Ao escrever sobre jovens em missão hoje, a blogueira Sarita Hartz conta como “a cada dia vejo belos, apaixonados e transformadores de mundo, despedaçados pela máquina que são as organizações missionárias. Vão mancando para suas casas, desiludidos, cínicos e naufragando em sua fé. Pergunto a mim mesma se se esse monstro que criamos deu errado e se nossa juventude é apenas um dano colateral, dispensável porque sempre há outro para substituí-los”.

No início de agosto, 14 líderes jovens, representando 13 países da África, América, Ásia-Pacífico e Europa, reuniram-se para uma consulta em Cingapura, para expressar suas opiniões sobre a Aliança Global Wycliffe. Entre muitas outras discussões, pedimos a eles que nos ajudassem a entender o líder mais jovem e porque sua contribuição para o movimento de tradução da Bíblia é importante. Quero compartilhar brevemente com você o que aprendemos.

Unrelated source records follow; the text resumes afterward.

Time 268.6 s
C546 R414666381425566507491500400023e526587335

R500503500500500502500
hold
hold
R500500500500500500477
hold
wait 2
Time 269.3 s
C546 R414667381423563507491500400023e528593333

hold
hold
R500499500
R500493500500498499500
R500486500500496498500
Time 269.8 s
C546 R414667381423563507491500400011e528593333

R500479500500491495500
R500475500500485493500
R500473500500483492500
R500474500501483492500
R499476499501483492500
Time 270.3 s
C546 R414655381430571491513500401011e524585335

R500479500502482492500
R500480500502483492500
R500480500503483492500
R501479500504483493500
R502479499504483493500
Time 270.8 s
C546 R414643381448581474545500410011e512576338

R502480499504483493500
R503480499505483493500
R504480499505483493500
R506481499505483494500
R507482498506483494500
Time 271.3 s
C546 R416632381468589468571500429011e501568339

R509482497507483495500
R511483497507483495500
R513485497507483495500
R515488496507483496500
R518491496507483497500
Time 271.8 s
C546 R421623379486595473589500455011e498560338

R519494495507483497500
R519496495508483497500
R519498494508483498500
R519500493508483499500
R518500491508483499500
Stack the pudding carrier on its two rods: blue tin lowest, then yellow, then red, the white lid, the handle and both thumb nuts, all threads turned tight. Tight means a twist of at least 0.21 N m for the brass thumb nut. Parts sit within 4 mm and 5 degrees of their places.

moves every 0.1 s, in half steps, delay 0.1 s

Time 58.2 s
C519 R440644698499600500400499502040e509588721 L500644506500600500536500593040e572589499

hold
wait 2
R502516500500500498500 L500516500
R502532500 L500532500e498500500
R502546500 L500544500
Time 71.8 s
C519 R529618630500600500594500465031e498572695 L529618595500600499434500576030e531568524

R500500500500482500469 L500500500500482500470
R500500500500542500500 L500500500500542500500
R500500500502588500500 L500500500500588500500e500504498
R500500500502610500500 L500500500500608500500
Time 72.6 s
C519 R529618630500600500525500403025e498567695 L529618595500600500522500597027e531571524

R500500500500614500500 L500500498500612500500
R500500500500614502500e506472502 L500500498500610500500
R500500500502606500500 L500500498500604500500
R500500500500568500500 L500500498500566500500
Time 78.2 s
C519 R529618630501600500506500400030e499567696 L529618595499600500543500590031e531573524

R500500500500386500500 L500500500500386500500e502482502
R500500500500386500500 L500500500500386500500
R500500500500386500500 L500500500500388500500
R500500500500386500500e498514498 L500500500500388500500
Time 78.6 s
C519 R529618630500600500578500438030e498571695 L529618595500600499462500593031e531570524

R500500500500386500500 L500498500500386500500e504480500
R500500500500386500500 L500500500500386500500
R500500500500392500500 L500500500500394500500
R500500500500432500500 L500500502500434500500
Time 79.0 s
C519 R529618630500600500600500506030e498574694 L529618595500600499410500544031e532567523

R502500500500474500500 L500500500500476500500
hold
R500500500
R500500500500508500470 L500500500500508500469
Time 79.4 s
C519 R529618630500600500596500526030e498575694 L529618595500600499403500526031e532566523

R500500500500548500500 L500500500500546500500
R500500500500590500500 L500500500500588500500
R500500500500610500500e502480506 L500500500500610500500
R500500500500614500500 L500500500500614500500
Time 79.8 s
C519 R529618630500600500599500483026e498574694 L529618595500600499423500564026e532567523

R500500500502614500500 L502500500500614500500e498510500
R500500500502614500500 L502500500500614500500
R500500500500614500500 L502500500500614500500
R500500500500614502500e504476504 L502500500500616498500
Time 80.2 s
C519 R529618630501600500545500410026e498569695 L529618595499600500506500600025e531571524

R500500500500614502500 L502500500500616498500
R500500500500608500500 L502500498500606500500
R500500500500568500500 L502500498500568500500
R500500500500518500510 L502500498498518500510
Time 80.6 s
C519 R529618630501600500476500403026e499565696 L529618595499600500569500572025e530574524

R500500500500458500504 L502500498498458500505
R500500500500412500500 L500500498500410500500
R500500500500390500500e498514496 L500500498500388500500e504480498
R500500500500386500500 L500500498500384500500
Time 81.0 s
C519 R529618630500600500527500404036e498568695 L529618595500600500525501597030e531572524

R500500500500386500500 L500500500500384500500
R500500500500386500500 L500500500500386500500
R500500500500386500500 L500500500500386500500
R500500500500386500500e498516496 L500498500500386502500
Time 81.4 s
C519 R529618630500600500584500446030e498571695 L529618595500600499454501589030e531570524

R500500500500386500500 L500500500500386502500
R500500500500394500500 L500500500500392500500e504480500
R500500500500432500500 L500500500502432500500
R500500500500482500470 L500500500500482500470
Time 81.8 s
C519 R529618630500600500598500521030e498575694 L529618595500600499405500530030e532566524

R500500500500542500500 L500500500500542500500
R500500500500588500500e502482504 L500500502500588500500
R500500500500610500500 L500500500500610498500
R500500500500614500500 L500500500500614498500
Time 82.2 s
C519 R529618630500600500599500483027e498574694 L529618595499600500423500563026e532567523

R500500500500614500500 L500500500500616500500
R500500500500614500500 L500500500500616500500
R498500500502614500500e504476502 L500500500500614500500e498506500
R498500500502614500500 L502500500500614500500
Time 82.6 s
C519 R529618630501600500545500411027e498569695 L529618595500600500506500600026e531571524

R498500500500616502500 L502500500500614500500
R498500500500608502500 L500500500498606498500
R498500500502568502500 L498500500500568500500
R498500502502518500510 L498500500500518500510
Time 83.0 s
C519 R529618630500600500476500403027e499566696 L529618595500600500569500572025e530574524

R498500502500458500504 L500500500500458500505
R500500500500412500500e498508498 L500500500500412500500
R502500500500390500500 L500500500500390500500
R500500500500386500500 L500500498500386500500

Conheça os líderes mais jovens no movimento de tradução da Bíblia

Ao reconhecer que cada pessoa é formada por seu ambiente próprio e complexo, os líderes mais jovens da consulta deixaram claro que não queriam ser categorizados como se todos pensassem e agissem da mesma maneira. A melhor maneira de conhecer líderes mais jovens individualmente é interagir com eles pessoalmente. Será útil tomar nota de algumas características desses líderes mais jovens.

Amor por Deus

Os líderes mais jovens têm energia e entusiasmo para ver a missão de Deus cumprida. São movidos por um profundo desejo de honrar a Deus. Desejam servir em sua igreja e participar da missão, desde que as atividades da igreja e da missão afetem intencionalmente a vida das comunidades.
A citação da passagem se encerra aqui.